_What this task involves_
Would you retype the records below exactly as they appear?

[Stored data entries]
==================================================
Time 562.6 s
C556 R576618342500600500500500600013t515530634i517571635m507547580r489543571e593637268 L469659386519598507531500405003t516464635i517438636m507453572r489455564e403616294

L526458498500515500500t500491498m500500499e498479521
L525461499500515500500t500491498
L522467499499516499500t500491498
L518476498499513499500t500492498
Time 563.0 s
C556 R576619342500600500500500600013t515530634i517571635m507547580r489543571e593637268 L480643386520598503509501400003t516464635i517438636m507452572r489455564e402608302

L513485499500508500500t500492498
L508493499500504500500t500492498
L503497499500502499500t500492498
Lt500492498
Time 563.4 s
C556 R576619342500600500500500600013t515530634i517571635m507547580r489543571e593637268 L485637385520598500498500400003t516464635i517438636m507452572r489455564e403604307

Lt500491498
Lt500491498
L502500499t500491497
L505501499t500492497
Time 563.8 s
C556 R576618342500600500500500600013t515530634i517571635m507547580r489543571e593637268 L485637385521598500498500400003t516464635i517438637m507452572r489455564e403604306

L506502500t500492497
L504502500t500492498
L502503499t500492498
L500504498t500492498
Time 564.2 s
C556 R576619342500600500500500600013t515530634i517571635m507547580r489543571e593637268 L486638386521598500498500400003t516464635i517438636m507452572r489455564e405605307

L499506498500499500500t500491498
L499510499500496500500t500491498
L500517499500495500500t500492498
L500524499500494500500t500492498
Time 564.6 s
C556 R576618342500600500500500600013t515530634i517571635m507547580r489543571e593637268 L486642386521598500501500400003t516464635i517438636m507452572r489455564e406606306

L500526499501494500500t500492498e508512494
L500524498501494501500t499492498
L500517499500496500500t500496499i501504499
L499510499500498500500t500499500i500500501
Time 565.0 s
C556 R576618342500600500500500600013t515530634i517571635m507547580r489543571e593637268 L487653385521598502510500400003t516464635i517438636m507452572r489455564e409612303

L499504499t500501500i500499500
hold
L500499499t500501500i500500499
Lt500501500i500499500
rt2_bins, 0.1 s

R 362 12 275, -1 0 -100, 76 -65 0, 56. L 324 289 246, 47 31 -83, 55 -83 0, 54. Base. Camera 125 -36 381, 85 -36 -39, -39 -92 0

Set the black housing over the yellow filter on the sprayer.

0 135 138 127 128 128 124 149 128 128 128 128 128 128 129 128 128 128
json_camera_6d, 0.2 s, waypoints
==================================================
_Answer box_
Time 562.6 s
C556 R576618342500600500500500600013t515530634i517571635m507547580r489543571e593637268 L469659386519598507531500405003t516464635i517438636m507453572r489455564e403616294

L526458498500515500500t500491498m500500499e498479521
L525461499500515500500t500491498
L522467499499516499500t500491498
L518476498499513499500t500492498
Time 563.0 s
C556 R576619342500600500500500600013t515530634i517571635m507547580r489543571e593637268 L480643386520598503509501400003t516464635i517438636m507452572r489455564e402608302

L513485499500508500500t500492498
L508493499500504500500t500492498
L503497499500502499500t500492498
Lt500492498
Time 563.4 s
C556 R576619342500600500500500600013t515530634i517571635m507547580r489543571e593637268 L485637385520598500498500400003t516464635i517438636m507452572r489455564e403604307

Lt500491498
Lt500491498
L502500499t500491497
L505501499t500492497
Time 563.8 s
C556 R576618342500600500500500600013t515530634i517571635m507547580r489543571e593637268 L485637385521598500498500400003t516464635i517438637m507452572r489455564e403604306

L506502500t500492497
L504502500t500492498
L502503499t500492498
L500504498t500492498
Time 564.2 s
C556 R576619342500600500500500600013t515530634i517571635m507547580r489543571e593637268 L486638386521598500498500400003t516464635i517438636m507452572r489455564e405605307

L499506498500499500500t500491498
L499510499500496500500t500491498
L500517499500495500500t500492498
L500524499500494500500t500492498
Time 564.6 s
C556 R576618342500600500500500600013t515530634i517571635m507547580r489543571e593637268 L486642386521598500501500400003t516464635i517438636m507452572r489455564e406606306

L500526499501494500500t500492498e508512494
L500524498501494501500t499492498
L500517499500496500500t500496499i501504499
L499510499500498500500t500499500i500500501
Time 565.0 s
C556 R576618342500600500500500600013t515530634i517571635m507547580r489543571e593637268 L487653385521598502510500400003t516464635i517438636m507452572r489455564e409612303

L499504499t500501500i500499500
hold
L500499499t500501500i500500499
Lt500501500i500499500
rt2_bins, 0.1 s

R 362 12 275, -1 0 -100, 76 -65 0, 56. L 324 289 246, 47 31 -83, 55 -83 0, 54. Base. Camera 125 -36 381, 85 -36 -39, -39 -92 0

Set the black housing over the yellow filter on the sprayer.

0 135 138 127 128 128 124 149 128 128 128 128 128 128 129 128 128 128
json_camera_6d, 0.2 s, waypoints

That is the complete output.